Concurrently with the execution of the Merger Agreement, Brightpoint, Brightpoint Latin America, Inc. (“Brightpoint Shareholder”), Brightpoint International Ltd. (“Brightpoint International”, and together with Brightpoint and the Brightpoint Shareholder, the “Brightpoint Parties”) and Intcomex, Inc. (“Intcomex”) entered into an agreement (the “Intcomex Agreement”). Pursuant to the Intcomex Agreement, Intcomex agreed that: (i) the Purchase Agreement, dated as of March 16, 2011, by and among the Brightpoint Parties, Intcomex, Intcomex Colombia Ltda. and Intcomex de Guatemala, S.A., as amended (the “Purchase Agreement”), and the Amended and Restated



Shareholders Agreement of Intcomex, dated as of April 19, 2011, were amended to, among other things, eliminate the non-competition covenants applicable to the Brightpoint Parties and (ii) the license agreement dated April 19, 2011 between Brightpoint and Intcomex (the “License Agreement”) was terminated, provided that Intcomex retains the right to use the Brightpoint names and logos as set forth in the License Agreement in accordance with its terms for a period of 90 days.
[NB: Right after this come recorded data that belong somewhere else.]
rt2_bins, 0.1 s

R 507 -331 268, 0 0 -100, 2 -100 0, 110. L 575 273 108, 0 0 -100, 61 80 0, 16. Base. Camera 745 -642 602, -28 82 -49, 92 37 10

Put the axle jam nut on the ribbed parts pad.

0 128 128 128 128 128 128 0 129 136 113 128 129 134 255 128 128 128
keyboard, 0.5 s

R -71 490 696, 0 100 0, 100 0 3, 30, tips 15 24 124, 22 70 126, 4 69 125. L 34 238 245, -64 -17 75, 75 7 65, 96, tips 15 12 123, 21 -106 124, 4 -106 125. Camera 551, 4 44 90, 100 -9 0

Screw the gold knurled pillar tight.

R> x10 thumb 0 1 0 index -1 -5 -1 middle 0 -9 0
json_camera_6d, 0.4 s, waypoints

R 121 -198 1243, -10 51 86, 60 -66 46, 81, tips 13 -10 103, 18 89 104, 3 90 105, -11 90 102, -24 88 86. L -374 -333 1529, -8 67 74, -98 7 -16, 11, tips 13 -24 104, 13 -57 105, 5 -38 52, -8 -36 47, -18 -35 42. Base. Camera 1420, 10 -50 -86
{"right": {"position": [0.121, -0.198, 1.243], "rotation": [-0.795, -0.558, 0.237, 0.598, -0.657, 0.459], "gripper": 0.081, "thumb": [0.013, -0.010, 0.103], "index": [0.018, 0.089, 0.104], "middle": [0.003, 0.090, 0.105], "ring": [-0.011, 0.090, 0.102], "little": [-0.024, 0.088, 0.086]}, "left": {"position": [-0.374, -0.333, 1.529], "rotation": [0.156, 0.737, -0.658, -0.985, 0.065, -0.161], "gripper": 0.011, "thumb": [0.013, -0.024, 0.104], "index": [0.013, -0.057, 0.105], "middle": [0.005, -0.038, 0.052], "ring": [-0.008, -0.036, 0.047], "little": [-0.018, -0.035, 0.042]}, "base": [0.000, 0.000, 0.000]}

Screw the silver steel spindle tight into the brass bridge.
In connection with such amendments to the Purchase Agreement and Intcomex Shareholders Agreement, the Brightpoint Shareholder agreed to pay to Intcomex $5,000,000 and cause its director nominee to resign from Intcomex’s board of directors. The Brightpoint Parties also entered into an option agreement with the other parties pursuant to which the Brightpoint Shareholder granted to Intcomex a five-year option, effective upon closing of the Merger, to purchase Intcomex common stock held by the Brightpoint Shareholder for a purchase price of $3,000,000 less any dividends paid on such shares to the Brightpoint Shareholder prior to the exercise of the option.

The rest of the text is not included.